FIGURE 10.

AdoHcy- and homocysteine-treated cells exhibit the typical markers of yeast apoptosis, DNA fragmentation, and annexin V staining. A, exposition of phosphatidylserine at the membrane surface. str4Δ cells were grown in minimal media containing AdoHcy (600 μm), AdoMet (600 μm), and homocysteine (5 mm), and cells were harvested after 12 h of incubation and stained with FITC-labeled annexin V for detection of exposed phosphatidylserine and propidium iodide for detection of damaged cells.

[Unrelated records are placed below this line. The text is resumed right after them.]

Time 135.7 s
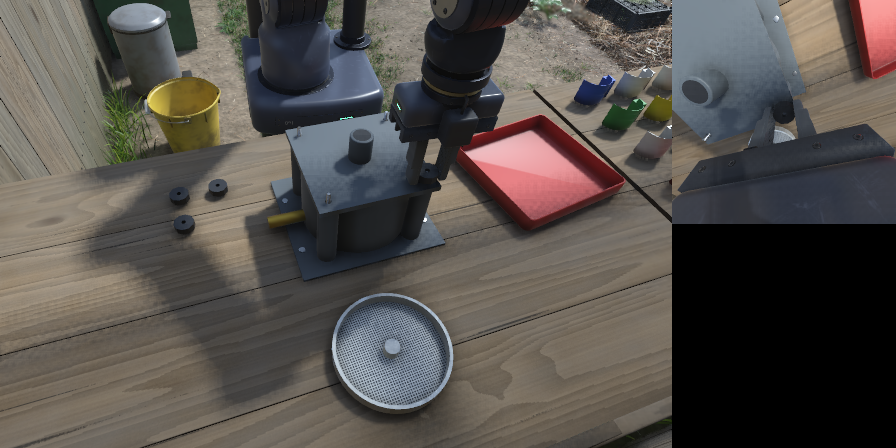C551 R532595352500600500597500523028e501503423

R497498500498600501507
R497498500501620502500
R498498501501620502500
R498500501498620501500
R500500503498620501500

Fluorescence and differential interference contrast micrographs showing normal annexin (−), PI (−) protoplasts, apoptotic cells as annexin (+) PI (−), and dead cells as annexin (+) PI (+). Panel a, control cells; panel b, AdoHcy; panel c, AdoMet + AdoHcy; panel d, homocysteine; panel e, Hcy + AdoMet. The results reported are for three independent experiments. B, quantitation of apoptotic cells; % of annexin V-positive cells were counted from >100 cells from different field views. C, DNA strand breakage visualized by TUNEL staining in str4Δ strain. str4Δ cells were grown in minimal media containing the following: AdoHcy (SAH) (600 μm), AdoMet (SAM) (600 μm), homocysteine (5 mm); cells were harvested after 12 h of incubation and stained for DNA strand breaks with TUNEL reaction containing fluorescently tagged dUTP. Quantitation of apoptotic cells; % positive cells were counted from >120 cells. Error bars are representative of means ± S.D. (n = 3). Left panel, phase contrast microscopy; right panel, fluorescence microscopy of the same cells. Panel i, control (Con) cells; panel ii, AdoHcy; panel iii, AdoMet + AdoHcy; panel iv, homocysteine; panel v, Hcy + AdoMet.